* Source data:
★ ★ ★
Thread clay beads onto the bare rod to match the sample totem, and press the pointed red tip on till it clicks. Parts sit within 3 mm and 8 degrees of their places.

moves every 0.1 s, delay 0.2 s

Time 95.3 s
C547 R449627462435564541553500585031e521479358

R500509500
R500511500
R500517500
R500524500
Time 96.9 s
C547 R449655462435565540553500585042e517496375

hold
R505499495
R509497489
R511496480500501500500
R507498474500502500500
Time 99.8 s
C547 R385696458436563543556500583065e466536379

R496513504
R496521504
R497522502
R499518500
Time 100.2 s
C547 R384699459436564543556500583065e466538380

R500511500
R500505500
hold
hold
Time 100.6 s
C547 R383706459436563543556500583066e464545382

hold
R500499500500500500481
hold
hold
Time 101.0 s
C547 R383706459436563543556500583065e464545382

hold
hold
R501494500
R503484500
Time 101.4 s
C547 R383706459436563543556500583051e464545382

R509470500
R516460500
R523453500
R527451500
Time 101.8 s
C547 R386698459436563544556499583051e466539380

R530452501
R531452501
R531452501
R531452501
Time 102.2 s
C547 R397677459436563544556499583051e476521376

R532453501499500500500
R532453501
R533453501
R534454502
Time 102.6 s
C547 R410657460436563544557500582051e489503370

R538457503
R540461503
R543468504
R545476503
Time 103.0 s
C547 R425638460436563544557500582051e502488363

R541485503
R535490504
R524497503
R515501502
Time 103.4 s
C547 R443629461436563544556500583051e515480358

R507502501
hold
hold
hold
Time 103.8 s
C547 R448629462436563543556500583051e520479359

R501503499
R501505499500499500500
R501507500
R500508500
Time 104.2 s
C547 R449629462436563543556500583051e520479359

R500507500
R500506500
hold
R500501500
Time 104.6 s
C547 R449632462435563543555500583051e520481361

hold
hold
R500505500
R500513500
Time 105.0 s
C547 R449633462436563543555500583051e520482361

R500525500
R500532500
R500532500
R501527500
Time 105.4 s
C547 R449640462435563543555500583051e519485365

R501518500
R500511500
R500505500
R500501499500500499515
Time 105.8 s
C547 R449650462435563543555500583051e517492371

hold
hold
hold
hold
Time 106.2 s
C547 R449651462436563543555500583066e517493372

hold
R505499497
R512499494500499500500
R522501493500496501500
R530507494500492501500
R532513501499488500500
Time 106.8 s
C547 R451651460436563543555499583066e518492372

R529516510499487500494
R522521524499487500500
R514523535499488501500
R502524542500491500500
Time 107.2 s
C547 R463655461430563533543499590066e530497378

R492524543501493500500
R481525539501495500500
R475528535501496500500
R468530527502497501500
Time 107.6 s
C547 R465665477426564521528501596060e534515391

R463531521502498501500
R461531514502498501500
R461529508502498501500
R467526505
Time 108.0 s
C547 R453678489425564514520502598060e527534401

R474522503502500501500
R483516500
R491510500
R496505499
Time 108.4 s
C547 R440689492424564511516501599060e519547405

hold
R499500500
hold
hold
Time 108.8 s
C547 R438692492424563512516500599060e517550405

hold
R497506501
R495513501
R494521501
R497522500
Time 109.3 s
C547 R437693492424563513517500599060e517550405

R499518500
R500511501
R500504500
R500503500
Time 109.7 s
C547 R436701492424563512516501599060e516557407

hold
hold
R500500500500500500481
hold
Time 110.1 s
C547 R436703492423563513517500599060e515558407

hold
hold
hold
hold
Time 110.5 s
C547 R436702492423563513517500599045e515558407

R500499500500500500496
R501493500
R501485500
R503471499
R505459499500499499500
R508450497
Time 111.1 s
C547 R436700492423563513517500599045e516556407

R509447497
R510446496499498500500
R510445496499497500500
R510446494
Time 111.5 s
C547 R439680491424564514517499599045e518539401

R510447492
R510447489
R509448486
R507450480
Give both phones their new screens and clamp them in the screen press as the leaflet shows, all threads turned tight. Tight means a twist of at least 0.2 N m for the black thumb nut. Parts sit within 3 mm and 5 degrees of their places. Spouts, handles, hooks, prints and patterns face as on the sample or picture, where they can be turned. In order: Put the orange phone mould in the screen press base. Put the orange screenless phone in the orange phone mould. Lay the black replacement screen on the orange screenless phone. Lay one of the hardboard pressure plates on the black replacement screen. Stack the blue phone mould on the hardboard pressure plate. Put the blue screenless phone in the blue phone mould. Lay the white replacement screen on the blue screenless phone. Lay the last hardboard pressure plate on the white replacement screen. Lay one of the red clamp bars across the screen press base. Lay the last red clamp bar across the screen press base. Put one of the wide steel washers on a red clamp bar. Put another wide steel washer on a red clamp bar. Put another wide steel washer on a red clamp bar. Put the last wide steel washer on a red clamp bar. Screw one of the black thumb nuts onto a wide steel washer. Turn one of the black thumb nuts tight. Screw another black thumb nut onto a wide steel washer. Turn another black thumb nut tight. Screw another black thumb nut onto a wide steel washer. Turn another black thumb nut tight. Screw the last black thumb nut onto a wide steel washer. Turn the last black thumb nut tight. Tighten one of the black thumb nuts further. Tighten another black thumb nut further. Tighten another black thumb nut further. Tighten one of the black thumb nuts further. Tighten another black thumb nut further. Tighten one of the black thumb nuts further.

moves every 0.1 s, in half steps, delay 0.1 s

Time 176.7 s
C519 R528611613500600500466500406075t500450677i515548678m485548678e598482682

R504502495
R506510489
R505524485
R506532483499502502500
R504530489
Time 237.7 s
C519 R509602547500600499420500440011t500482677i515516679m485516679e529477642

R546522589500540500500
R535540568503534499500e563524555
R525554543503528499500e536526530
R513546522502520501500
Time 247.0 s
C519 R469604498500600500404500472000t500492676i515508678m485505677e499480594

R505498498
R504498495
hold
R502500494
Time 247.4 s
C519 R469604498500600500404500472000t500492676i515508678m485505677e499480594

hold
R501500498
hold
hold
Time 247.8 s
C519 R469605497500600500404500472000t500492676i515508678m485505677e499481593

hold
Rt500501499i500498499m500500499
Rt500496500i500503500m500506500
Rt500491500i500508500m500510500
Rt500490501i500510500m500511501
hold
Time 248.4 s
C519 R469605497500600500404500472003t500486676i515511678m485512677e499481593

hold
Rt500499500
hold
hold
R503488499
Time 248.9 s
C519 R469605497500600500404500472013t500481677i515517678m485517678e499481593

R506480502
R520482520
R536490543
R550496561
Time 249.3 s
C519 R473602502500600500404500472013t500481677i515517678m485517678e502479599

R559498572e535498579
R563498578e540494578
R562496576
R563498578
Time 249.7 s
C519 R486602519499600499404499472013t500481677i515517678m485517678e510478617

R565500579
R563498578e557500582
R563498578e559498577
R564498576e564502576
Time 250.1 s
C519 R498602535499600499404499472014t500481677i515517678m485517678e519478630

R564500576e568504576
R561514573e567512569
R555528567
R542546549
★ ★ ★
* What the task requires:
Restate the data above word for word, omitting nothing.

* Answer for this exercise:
Thread clay beads onto the bare rod to match the sample totem, and press the pointed red tip on till it clicks. Parts sit within 3 mm and 8 degrees of their places.

moves every 0.1 s, delay 0.2 s

Time 95.3 s
C547 R449627462435564541553500585031e521479358

R500509500
R500511500
R500517500
R500524500
Time 96.9 s
C547 R449655462435565540553500585042e517496375

hold
R505499495
R509497489
R511496480500501500500
R507498474500502500500
Time 99.8 s
C547 R385696458436563543556500583065e466536379

R496513504
R496521504
R497522502
R499518500
Time 100.2 s
C547 R384699459436564543556500583065e466538380

R500511500
R500505500
hold
hold
Time 100.6 s
C547 R383706459436563543556500583066e464545382

hold
R500499500500500500481
hold
hold
Time 101.0 s
C547 R383706459436563543556500583065e464545382

hold
hold
R501494500
R503484500
Time 101.4 s
C547 R383706459436563543556500583051e464545382

R509470500
R516460500
R523453500
R527451500
Time 101.8 s
C547 R386698459436563544556499583051e466539380

R530452501
R531452501
R531452501
R531452501
Time 102.2 s
C547 R397677459436563544556499583051e476521376

R532453501499500500500
R532453501
R533453501
R534454502
Time 102.6 s
C547 R410657460436563544557500582051e489503370

R538457503
R540461503
R543468504
R545476503
Time 103.0 s
C547 R425638460436563544557500582051e502488363

R541485503
R535490504
R524497503
R515501502
Time 103.4 s
C547 R443629461436563544556500583051e515480358

R507502501
hold
hold
hold
Time 103.8 s
C547 R448629462436563543556500583051e520479359

R501503499
R501505499500499500500
R501507500
R500508500
Time 104.2 s
C547 R449629462436563543556500583051e520479359

R500507500
R500506500
hold
R500501500
Time 104.6 s
C547 R449632462435563543555500583051e520481361

hold
hold
R500505500
R500513500
Time 105.0 s
C547 R449633462436563543555500583051e520482361

R500525500
R500532500
R500532500
R501527500
Time 105.4 s
C547 R449640462435563543555500583051e519485365

R501518500
R500511500
R500505500
R500501499500500499515
Time 105.8 s
C547 R449650462435563543555500583051e517492371

hold
hold
hold
hold
Time 106.2 s
C547 R449651462436563543555500583066e517493372

hold
R505499497
R512499494500499500500
R522501493500496501500
R530507494500492501500
R532513501499488500500
Time 106.8 s
C547 R451651460436563543555499583066e518492372

R529516510499487500494
R522521524499487500500
R514523535499488501500
R502524542500491500500
Time 107.2 s
C547 R463655461430563533543499590066e530497378

R492524543501493500500
R481525539501495500500
R475528535501496500500
R468530527502497501500
Time 107.6 s
C547 R465665477426564521528501596060e534515391

R463531521502498501500
R461531514502498501500
R461529508502498501500
R467526505
Time 108.0 s
C547 R453678489425564514520502598060e527534401

R474522503502500501500
R483516500
R491510500
R496505499
Time 108.4 s
C547 R440689492424564511516501599060e519547405

hold
R499500500
hold
hold
Time 108.8 s
C547 R438692492424563512516500599060e517550405

hold
R497506501
R495513501
R494521501
R497522500
Time 109.3 s
C547 R437693492424563513517500599060e517550405

R499518500
R500511501
R500504500
R500503500
Time 109.7 s
C547 R436701492424563512516501599060e516557407

hold
hold
R500500500500500500481
hold
Time 110.1 s
C547 R436703492423563513517500599060e515558407

hold
hold
hold
hold
Time 110.5 s
C547 R436702492423563513517500599045e515558407

R500499500500500500496
R501493500
R501485500
R503471499
R505459499500499499500
R508450497
Time 111.1 s
C547 R436700492423563513517500599045e516556407

R509447497
R510446496499498500500
R510445496499497500500
R510446494
Time 111.5 s
C547 R439680491424564514517499599045e518539401

R510447492
R510447489
R509448486
R507450480
Give both phones their new screens and clamp them in the screen press as the leaflet shows, all threads turned tight. Tight means a twist of at least 0.2 N m for the black thumb nut. Parts sit within 3 mm and 5 degrees of their places. Spouts, handles, hooks, prints and patterns face as on the sample or picture, where they can be turned. In order: Put the orange phone mould in the screen press base. Put the orange screenless phone in the orange phone mould. Lay the black replacement screen on the orange screenless phone. Lay one of the hardboard pressure plates on the black replacement screen. Stack the blue phone mould on the hardboard pressure plate. Put the blue screenless phone in the blue phone mould. Lay the white replacement screen on the blue screenless phone. Lay the last hardboard pressure plate on the white replacement screen. Lay one of the red clamp bars across the screen press base. Lay the last red clamp bar across the screen press base. Put one of the wide steel washers on a red clamp bar. Put another wide steel washer on a red clamp bar. Put another wide steel washer on a red clamp bar. Put the last wide steel washer on a red clamp bar. Screw one of the black thumb nuts onto a wide steel washer. Turn one of the black thumb nuts tight. Screw another black thumb nut onto a wide steel washer. Turn another black thumb nut tight. Screw another black thumb nut onto a wide steel washer. Turn another black thumb nut tight. Screw the last black thumb nut onto a wide steel washer. Turn the last black thumb nut tight. Tighten one of the black thumb nuts further. Tighten another black thumb nut further. Tighten another black thumb nut further. Tighten one of the black thumb nuts further. Tighten another black thumb nut further. Tighten one of the black thumb nuts further.

moves every 0.1 s, in half steps, delay 0.1 s

Time 176.7 s
C519 R528611613500600500466500406075t500450677i515548678m485548678e598482682

R504502495
R506510489
R505524485
R506532483499502502500
R504530489
Time 237.7 s
C519 R509602547500600499420500440011t500482677i515516679m485516679e529477642

R546522589500540500500
R535540568503534499500e563524555
R525554543503528499500e536526530
R513546522502520501500
Time 247.0 s
C519 R469604498500600500404500472000t500492676i515508678m485505677e499480594

R505498498
R504498495
hold
R502500494
Time 247.4 s
C519 R469604498500600500404500472000t500492676i515508678m485505677e499480594

hold
R501500498
hold
hold
Time 247.8 s
C519 R469605497500600500404500472000t500492676i515508678m485505677e499481593

hold
Rt500501499i500498499m500500499
Rt500496500i500503500m500506500
Rt500491500i500508500m500510500
Rt500490501i500510500m500511501
hold
Time 248.4 s
C519 R469605497500600500404500472003t500486676i515511678m485512677e499481593

hold
Rt500499500
hold
hold
R503488499
Time 248.9 s
C519 R469605497500600500404500472013t500481677i515517678m485517678e499481593

R506480502
R520482520
R536490543
R550496561
Time 249.3 s
C519 R473602502500600500404500472013t500481677i515517678m485517678e502479599

R559498572e535498579
R563498578e540494578
R562496576
R563498578
Time 249.7 s
C519 R486602519499600499404499472013t500481677i515517678m485517678e510478617

R565500579
R563498578e557500582
R563498578e559498577
R564498576e564502576
Time 250.1 s
C519 R498602535499600499404499472014t500481677i515517678m485517678e519478630

R564500576e568504576
R561514573e567512569
R555528567
R542546549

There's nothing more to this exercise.